Brain Matures Late in Kids With ADHD

Study shows a developmental lag in a certain brain area in kids with ADHD.

ByABC News
November 12, 2007, 4:44 PM

Nov. 12, 2007— -- Kids with attention deficit hyperactivity disorder lag three years behind their peers when it comes to brain development, a new study suggests.

The study is the first to quantify the differences in brain development between children with ADHD and their non-ADHD counterparts.

"In children with ADHD, the brain matures in a normal pattern but is delayed by three years in some regions, when compared to children without the disorder," said the study's lead investigator, Dr. Philip Shaw, a child psychiatrist at the National Institute of Mental Health.

According to the National Resource Center on ADHD, the condition is the most common neurodevelopment disorder of childhood. It is present in 5 percent to 8 percent of school age children, with symptoms persisting into adulthood in as many as 60 percent of cases.

It is most commonly diagnosed in kids but can remain undiagnosed until adolescence, and even adulthood. Children afflicted with ADHD often have difficulty concentrating in school, engage in disruptive behavior during class, and are "fidgety."

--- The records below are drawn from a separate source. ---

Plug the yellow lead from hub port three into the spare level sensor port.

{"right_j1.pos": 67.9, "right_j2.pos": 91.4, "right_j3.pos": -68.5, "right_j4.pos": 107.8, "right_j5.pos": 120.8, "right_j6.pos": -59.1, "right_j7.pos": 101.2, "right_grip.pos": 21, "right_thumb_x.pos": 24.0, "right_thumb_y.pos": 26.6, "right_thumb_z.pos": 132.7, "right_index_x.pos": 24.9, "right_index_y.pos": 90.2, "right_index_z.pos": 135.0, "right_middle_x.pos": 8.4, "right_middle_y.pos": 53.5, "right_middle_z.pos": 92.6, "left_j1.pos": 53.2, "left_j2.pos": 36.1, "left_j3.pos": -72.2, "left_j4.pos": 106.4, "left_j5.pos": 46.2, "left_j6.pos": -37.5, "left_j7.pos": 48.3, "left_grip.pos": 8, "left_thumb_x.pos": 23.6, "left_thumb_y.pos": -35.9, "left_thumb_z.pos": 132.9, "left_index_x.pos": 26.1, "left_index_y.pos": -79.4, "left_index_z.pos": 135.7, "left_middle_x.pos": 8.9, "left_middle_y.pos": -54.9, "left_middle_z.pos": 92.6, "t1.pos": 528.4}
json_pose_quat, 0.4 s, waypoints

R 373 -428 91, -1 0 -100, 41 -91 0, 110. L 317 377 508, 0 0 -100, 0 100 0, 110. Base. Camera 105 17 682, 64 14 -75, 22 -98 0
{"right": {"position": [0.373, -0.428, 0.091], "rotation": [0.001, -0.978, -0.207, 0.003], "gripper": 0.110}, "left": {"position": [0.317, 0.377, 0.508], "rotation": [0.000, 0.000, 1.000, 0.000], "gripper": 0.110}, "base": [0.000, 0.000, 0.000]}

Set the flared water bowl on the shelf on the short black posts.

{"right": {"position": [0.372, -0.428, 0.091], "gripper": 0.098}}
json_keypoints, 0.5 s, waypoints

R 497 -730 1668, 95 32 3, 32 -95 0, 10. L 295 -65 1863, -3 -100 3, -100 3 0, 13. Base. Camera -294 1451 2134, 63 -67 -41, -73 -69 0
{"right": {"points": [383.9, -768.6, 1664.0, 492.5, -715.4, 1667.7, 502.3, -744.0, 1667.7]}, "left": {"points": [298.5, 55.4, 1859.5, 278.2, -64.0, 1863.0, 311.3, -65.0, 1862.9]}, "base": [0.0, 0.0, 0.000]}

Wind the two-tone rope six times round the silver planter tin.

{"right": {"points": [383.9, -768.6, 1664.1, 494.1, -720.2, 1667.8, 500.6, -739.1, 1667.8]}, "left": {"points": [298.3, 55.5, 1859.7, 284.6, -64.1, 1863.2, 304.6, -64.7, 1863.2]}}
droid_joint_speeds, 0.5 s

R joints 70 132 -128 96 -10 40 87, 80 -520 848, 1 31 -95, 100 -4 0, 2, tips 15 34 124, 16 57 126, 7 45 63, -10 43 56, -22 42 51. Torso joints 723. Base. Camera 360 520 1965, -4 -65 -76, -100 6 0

The new research, published in the journal Proceedings of the National Academy of Sciences, looked at brain development in kids with ADHD, using brain imaging techniques.

With sophisticated magnetic resonance imaging scans, Shaw and his colleagues looked at 40,000 different sites of the brain cortex in 446 children and measured brain thickness a marker of brain maturation.

They found that in kids with ADHD, a certain part of the brain specifically, a region in the front called the prefrontal cortex matured approximately three years later, around the age of 10½ compared to kids without ADHD.

These areas of the brain are responsible for focusing attention and suppressing inappropriate thoughts and actions things that are disrupted in people with ADHD.

Researchers also found that the part of the brain called the motor cortex responsible for making different movements in the body matured faster in kids with ADHD. The authors theorized that both of these findings together might be responsible for the restlessness and fidgety symptoms commonly seen in ADHD.